New Palestinian PM to follow in Fayyad's footsteps

Incoming Palestinian prime minister Rami Hamdallah, a little-known academic and political independent, looks set to follow closely in the footsteps of his Western-backed predecessor Salam Fayyad in a move likely to be welcomed by the international community.

Hamdallah, who was named to the post late on Sunday by Palestinian president Mahmud Abbas, is a prestigious linguist who heads one of the top universities in the West Bank but is completely unknown overseas.

On accepting the nomination, Hamdallah quickly pledged to follow a similar path to Fayyad and said he would leave the government lineup largely unchanged.

And he made clear he would quickly step aside in the summer after the formation of a government of national unity comprising Abbas's Fatah party and its Islamist rival, Hamas.

"The new government will be a continuation of the last government, most of the ministers will continue to serve in their positions," he told Voice of Palestine radio on Monday.

His new cabinet, he said, would be an interim step on the road to a unity government comprising Fatah and Hamas as foreseen in an as-yet unfulfilled unity agreement signed in 2011.

Hamdallah's appointment was welcomed by Fatah, which dominates the West Bank-based Palestinian Authority, but rejected by Hamas, which rules the Gaza Strip.

"Rami Hamdallah is a national patriot and an independent and we hope that he can lead the (new) government for three months to give us an opportunity to form a united government with Hamas," said Amin Maqbul, head of the Fatah Revolutionary Council.

But Hamas spokesman Sami Abu Zuhri said Hamdallah's appointment was a carbon copy of what had happened with Fayyad, who was very popular with the West but strongly disliked by the Islamist movement.

"The new government in Ramallah is illegitimate, an extension of the illegal and illegitimate government of Fayyad," he told AFP, saying it only added to the political divide and "bypasses the reconciliation agreement."

Reaction in Israel and abroad was more positive, with Washington welcoming his appointment, and Israeli pundits describing him as "a good man" and a moderate pragmatist vis-a-vis the Jewish state.
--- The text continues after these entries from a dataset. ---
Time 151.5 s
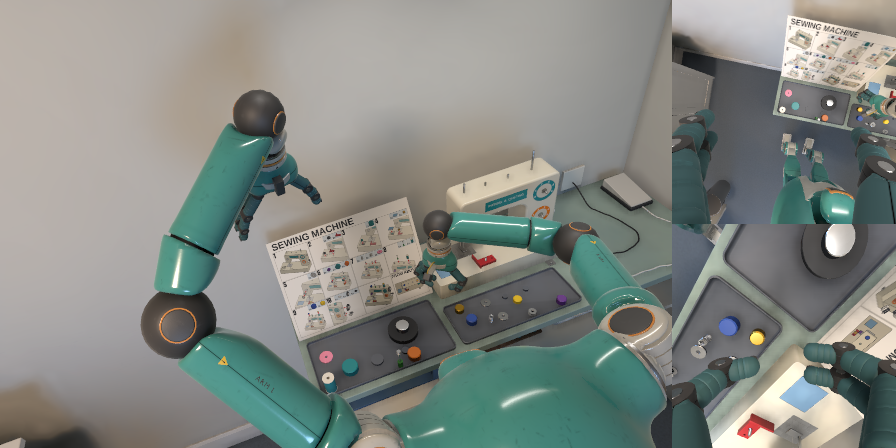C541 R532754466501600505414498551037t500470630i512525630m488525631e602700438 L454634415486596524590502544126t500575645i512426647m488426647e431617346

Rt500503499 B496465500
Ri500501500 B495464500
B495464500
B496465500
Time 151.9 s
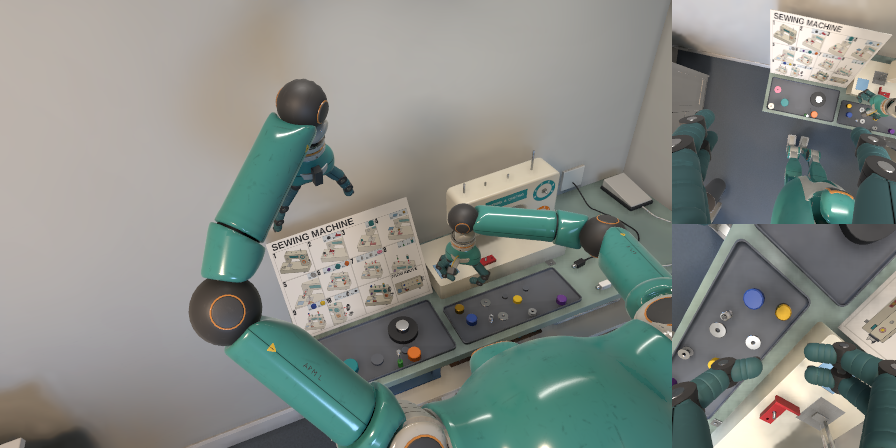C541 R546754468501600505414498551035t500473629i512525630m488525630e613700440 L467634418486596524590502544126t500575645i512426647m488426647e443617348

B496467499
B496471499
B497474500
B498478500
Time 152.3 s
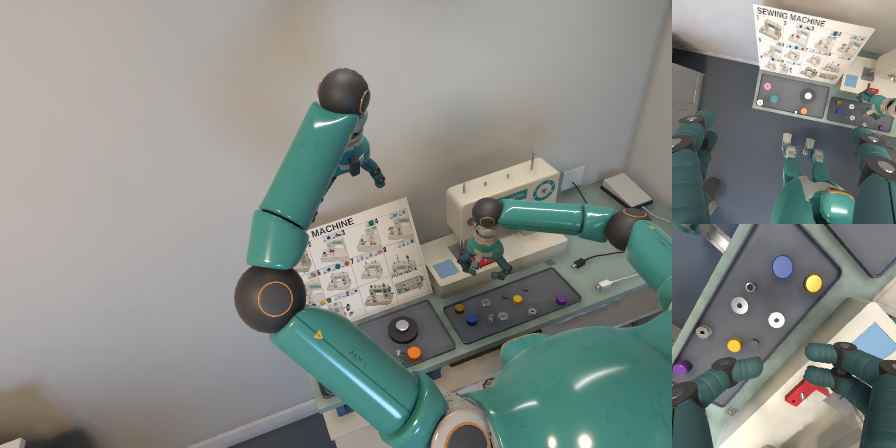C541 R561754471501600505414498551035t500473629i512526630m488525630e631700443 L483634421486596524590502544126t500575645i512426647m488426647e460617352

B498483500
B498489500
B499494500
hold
US Secretary of State John Kerry, who has been deeply involved in efforts to revive the long-dormant peace process, hailed his nomination, saying it came "at a moment of challenge, which is also an important moment of opportunity."
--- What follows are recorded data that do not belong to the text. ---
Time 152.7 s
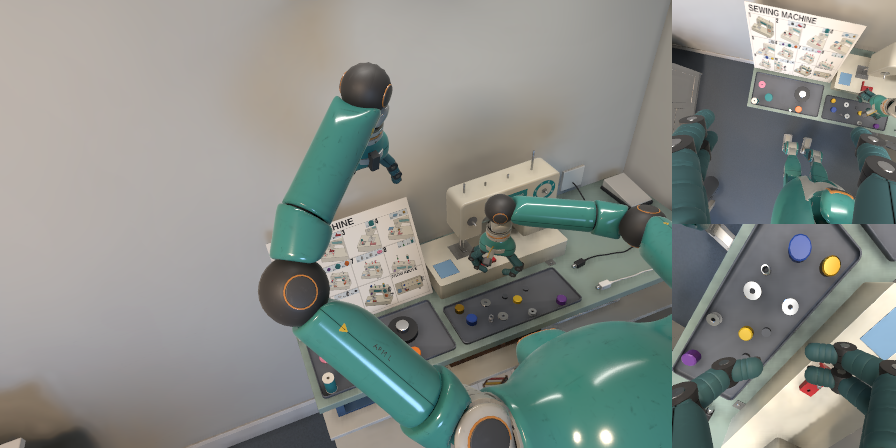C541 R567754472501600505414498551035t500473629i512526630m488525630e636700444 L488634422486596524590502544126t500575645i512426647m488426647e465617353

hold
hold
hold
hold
Although there was no official response from the government, Israeli Defence Minister Moshe Yaalon told a parliamentary committee that Hamdallah was an unknown quantity in political terms.

"We do not know the new prime minister as a statesman but as a professor and we shall see how things develop," he said. "It is to be hoped that we shall find ourselves faced with pragmatic people."
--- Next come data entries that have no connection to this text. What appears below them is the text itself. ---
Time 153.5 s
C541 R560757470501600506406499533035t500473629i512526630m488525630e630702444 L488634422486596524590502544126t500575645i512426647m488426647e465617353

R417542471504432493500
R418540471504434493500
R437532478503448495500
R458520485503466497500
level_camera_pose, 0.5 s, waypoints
Israeli officials quoted by army radio said the new Palestinian prime minister was "a moderate and a pragmatist who will follow the same political line as his predecessor."

He was, they said, someone who "knows how to speak to the West."

But sources quoted by Haaretz newspaper said it was unlikely he would be able to shape the political map.

"Hamdallah is considered moderate and pragmatic as far as Israel and the peace process goes but it is doubtful that he will have any influence in the foreseeable future," it said.

And the paper's diplomatic correspondent said he had taken on a Sisyphean task, assuming overnight "the most thankless job in the West Bank."

"His chances of success are so low that some would say agreeing to take the post is akin to taking a suicide mission," wrote Barak Ravid.

"Hamdallah will have to persuade the United States and the other donor states that he is a serious, honest, corruption-free partner, at least as much as Fayyad was," he wrote.

Fayyad was widely respected by the international community for building a sound institutional framework for the Palestinian Authority, and his resignation sparked concern over who would take up his mantle.

Israel had also built a working relationship with Fayyad, particularly over security cooperation, with pundits suggesting his departure could harm the Jewish state's willingness to promote economic measures in the West Bank.

"Hamdallah does not enjoy the international status of his predecessor and is relatively unknown in Washington and in European capitals. If the West sense that there is no responsible adult safeguarding the Palestinian coffers, the donations that keep the Palestinian Authority alive will soon be halted," Ravid said.

Fayyad's departure comes at the worst time for Kerry, who has been battling to revive peace talks after a nearly three-year hiatus, and who has pledged to push through a $4 billion plan to develop the Palestinian economy.